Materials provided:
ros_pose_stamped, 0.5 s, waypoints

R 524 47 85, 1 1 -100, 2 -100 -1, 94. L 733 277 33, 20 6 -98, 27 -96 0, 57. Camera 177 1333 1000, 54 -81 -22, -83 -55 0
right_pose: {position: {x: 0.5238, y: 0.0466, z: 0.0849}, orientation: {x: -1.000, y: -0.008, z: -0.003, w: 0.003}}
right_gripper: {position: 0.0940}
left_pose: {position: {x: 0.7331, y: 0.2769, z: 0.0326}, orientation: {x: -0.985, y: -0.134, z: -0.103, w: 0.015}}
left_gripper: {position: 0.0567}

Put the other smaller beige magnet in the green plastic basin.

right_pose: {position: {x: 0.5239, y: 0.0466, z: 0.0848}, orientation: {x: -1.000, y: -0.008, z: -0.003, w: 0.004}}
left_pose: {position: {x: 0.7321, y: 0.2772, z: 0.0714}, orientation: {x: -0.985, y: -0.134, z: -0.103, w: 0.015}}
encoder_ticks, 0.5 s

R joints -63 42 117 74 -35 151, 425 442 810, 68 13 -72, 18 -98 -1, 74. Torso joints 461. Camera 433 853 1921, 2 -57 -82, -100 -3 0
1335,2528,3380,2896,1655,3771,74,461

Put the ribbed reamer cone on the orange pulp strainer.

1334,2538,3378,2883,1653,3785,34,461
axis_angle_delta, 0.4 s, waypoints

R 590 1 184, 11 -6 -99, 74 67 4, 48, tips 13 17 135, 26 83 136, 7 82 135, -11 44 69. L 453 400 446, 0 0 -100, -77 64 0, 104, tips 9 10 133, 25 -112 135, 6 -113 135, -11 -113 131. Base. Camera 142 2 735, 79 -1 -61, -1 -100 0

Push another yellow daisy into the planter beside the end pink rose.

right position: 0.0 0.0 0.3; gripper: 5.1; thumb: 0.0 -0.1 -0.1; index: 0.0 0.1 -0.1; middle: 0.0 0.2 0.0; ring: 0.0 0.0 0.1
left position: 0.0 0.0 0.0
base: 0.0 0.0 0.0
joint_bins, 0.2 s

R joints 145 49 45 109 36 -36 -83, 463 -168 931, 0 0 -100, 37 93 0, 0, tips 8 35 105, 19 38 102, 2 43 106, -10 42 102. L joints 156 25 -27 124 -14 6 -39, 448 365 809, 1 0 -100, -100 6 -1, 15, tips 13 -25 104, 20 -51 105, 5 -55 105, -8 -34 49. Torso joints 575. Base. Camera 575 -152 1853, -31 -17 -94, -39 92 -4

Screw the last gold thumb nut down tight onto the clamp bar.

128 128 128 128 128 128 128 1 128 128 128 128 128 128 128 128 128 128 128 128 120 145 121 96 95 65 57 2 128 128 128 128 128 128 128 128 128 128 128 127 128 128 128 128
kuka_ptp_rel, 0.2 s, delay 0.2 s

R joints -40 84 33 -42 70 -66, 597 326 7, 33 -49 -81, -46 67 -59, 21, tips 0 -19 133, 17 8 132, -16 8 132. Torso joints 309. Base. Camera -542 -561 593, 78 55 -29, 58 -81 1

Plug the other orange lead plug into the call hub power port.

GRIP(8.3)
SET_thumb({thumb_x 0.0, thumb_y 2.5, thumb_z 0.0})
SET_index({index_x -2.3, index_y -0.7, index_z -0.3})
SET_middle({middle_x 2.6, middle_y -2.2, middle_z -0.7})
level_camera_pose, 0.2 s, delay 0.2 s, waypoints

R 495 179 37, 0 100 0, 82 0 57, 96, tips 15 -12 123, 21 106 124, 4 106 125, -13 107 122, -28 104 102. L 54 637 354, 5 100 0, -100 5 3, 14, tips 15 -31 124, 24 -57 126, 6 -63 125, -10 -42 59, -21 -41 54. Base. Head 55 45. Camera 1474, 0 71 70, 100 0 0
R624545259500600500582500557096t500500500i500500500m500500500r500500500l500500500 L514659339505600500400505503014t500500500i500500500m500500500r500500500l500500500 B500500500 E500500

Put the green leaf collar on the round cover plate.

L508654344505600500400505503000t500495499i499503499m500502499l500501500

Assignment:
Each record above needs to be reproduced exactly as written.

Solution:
ros_pose_stamped, 0.5 s, waypoints

R 524 47 85, 1 1 -100, 2 -100 -1, 94. L 733 277 33, 20 6 -98, 27 -96 0, 57. Camera 177 1333 1000, 54 -81 -22, -83 -55 0
right_pose: {position: {x: 0.5238, y: 0.0466, z: 0.0849}, orientation: {x: -1.000, y: -0.008, z: -0.003, w: 0.003}}
right_gripper: {position: 0.0940}
left_pose: {position: {x: 0.7331, y: 0.2769, z: 0.0326}, orientation: {x: -0.985, y: -0.134, z: -0.103, w: 0.015}}
left_gripper: {position: 0.0567}

Put the other smaller beige magnet in the green plastic basin.

right_pose: {position: {x: 0.5239, y: 0.0466, z: 0.0848}, orientation: {x: -1.000, y: -0.008, z: -0.003, w: 0.004}}
left_pose: {position: {x: 0.7321, y: 0.2772, z: 0.0714}, orientation: {x: -0.985, y: -0.134, z: -0.103, w: 0.015}}
encoder_ticks, 0.5 s

R joints -63 42 117 74 -35 151, 425 442 810, 68 13 -72, 18 -98 -1, 74. Torso joints 461. Camera 433 853 1921, 2 -57 -82, -100 -3 0
1335,2528,3380,2896,1655,3771,74,461

Put the ribbed reamer cone on the orange pulp strainer.

1334,2538,3378,2883,1653,3785,34,461
axis_angle_delta, 0.4 s, waypoints

R 590 1 184, 11 -6 -99, 74 67 4, 48, tips 13 17 135, 26 83 136, 7 82 135, -11 44 69. L 453 400 446, 0 0 -100, -77 64 0, 104, tips 9 10 133, 25 -112 135, 6 -113 135, -11 -113 131. Base. Camera 142 2 735, 79 -1 -61, -1 -100 0

Push another yellow daisy into the planter beside the end pink rose.

right position: 0.0 0.0 0.3; gripper: 5.1; thumb: 0.0 -0.1 -0.1; index: 0.0 0.1 -0.1; middle: 0.0 0.2 0.0; ring: 0.0 0.0 0.1
left position: 0.0 0.0 0.0
base: 0.0 0.0 0.0
joint_bins, 0.2 s

R joints 145 49 45 109 36 -36 -83, 463 -168 931, 0 0 -100, 37 93 0, 0, tips 8 35 105, 19 38 102, 2 43 106, -10 42 102. L joints 156 25 -27 124 -14 6 -39, 448 365 809, 1 0 -100, -100 6 -1, 15, tips 13 -25 104, 20 -51 105, 5 -55 105, -8 -34 49. Torso joints 575. Base. Camera 575 -152 1853, -31 -17 -94, -39 92 -4

Screw the last gold thumb nut down tight onto the clamp bar.

128 128 128 128 128 128 128 1 128 128 128 128 128 128 128 128 128 128 128 128 120 145 121 96 95 65 57 2 128 128 128 128 128 128 128 128 128 128 128 127 128 128 128 128
kuka_ptp_rel, 0.2 s, delay 0.2 s

R joints -40 84 33 -42 70 -66, 597 326 7, 33 -49 -81, -46 67 -59, 21, tips 0 -19 133, 17 8 132, -16 8 132. Torso joints 309. Base. Camera -542 -561 593, 78 55 -29, 58 -81 1

Plug the other orange lead plug into the call hub power port.

GRIP(8.3)
SET_thumb({thumb_x 0.0, thumb_y 2.5, thumb_z 0.0})
SET_index({index_x -2.3, index_y -0.7, index_z -0.3})
SET_middle({middle_x 2.6, middle_y -2.2, middle_z -0.7})
level_camera_pose, 0.2 s, delay 0.2 s, waypoints

R 495 179 37, 0 100 0, 82 0 57, 96, tips 15 -12 123, 21 106 124, 4 106 125, -13 107 122, -28 104 102. L 54 637 354, 5 100 0, -100 5 3, 14, tips 15 -31 124, 24 -57 126, 6 -63 125, -10 -42 59, -21 -41 54. Base. Head 55 45. Camera 1474, 0 71 70, 100 0 0
R624545259500600500582500557096t500500500i500500500m500500500r500500500l500500500 L514659339505600500400505503014t500500500i500500500m500500500r500500500l500500500 B500500500 E500500

Put the green leaf collar on the round cover plate.

L508654344505600500400505503000t500495499i499503499m500502499l500501500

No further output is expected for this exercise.